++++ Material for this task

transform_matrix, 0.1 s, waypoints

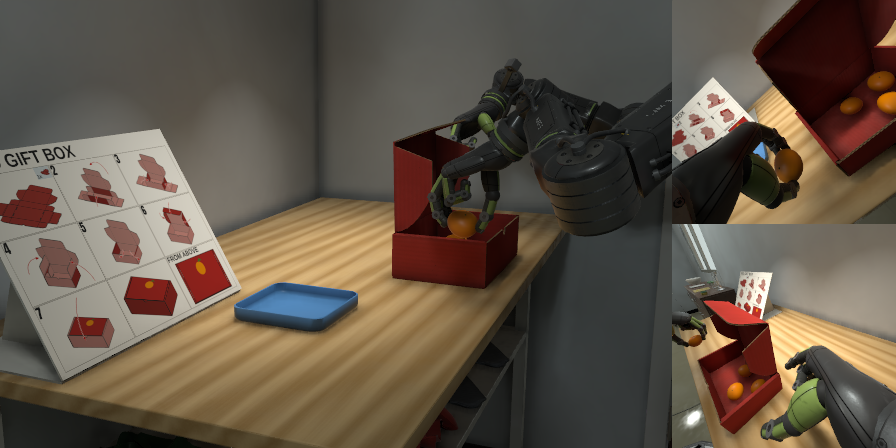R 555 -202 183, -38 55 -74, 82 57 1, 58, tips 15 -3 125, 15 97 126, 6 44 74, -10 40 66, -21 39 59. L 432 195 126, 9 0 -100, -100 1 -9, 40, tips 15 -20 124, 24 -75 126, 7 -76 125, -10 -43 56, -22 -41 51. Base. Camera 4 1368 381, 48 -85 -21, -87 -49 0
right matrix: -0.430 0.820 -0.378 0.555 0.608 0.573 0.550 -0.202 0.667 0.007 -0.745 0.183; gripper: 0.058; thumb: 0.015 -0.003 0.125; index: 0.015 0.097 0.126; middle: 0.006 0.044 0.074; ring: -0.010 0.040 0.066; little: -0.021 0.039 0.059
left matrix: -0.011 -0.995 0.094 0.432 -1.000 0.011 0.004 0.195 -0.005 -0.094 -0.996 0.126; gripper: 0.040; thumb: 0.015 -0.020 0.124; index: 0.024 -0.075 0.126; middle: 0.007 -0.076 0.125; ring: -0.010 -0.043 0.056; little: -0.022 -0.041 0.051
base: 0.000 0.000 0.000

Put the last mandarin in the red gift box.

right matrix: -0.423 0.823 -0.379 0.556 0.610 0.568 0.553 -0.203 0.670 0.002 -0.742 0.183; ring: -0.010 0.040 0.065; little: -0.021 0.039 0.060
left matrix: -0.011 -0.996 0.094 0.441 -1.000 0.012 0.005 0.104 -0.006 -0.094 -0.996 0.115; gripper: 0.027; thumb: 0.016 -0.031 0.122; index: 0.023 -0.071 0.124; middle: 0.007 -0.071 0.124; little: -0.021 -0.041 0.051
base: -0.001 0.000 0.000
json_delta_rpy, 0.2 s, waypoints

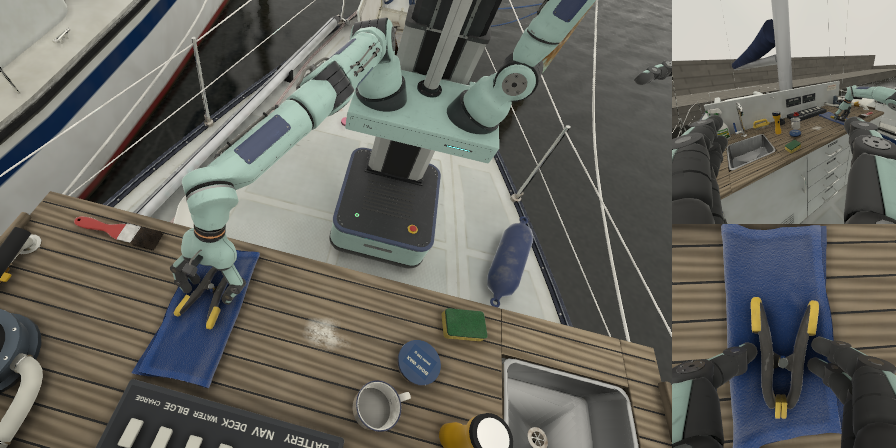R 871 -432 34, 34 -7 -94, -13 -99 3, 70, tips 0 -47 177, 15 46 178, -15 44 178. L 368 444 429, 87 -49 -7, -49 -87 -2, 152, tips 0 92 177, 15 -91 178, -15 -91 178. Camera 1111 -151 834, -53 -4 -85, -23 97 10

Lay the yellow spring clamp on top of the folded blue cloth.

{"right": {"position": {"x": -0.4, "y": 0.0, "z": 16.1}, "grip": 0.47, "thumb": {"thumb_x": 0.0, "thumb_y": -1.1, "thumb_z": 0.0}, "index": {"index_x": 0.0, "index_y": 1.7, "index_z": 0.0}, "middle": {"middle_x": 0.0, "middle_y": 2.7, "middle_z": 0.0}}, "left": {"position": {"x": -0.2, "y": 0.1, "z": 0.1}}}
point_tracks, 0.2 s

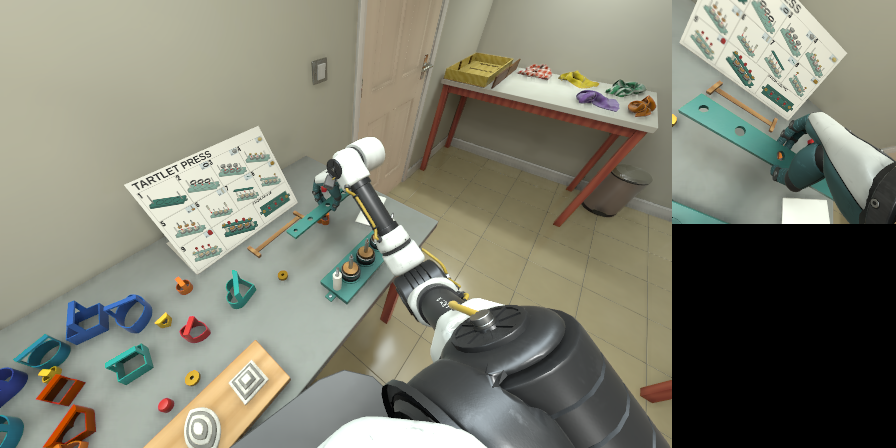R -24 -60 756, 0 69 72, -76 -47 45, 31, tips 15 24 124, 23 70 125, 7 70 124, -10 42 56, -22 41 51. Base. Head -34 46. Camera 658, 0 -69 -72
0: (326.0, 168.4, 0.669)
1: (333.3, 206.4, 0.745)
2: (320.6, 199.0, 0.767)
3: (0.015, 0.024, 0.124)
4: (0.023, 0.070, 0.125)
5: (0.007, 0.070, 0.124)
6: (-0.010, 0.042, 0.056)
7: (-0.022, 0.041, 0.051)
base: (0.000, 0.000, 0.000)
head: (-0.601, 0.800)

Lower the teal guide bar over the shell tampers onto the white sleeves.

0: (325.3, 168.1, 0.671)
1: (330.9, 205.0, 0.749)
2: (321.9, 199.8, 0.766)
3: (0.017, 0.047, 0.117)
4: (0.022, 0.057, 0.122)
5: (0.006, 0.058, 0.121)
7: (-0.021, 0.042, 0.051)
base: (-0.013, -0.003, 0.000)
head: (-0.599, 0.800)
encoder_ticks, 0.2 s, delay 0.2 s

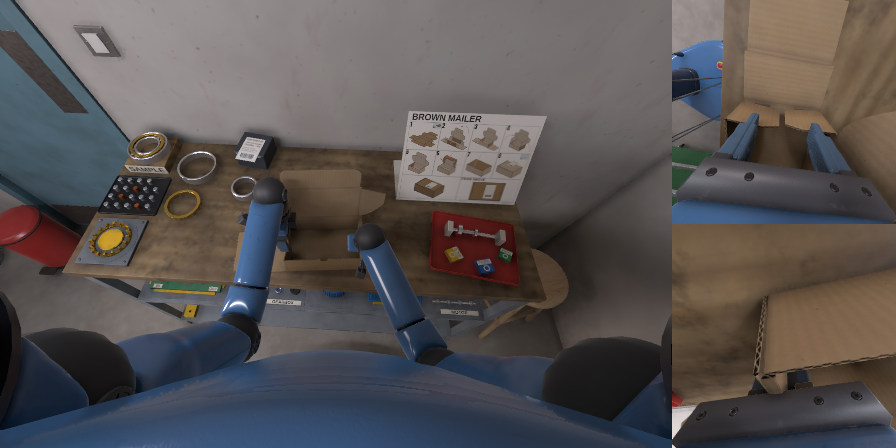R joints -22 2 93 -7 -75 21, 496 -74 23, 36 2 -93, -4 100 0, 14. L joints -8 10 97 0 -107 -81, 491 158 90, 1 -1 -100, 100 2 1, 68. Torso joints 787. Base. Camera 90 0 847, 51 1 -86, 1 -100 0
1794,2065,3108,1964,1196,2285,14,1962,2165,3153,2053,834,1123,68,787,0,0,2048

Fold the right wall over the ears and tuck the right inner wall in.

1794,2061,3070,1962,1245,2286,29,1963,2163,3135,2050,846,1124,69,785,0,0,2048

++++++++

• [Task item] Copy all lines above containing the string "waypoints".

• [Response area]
transform_matrix, 0.1 s, waypoints
json_delta_rpy, 0.2 s, waypoints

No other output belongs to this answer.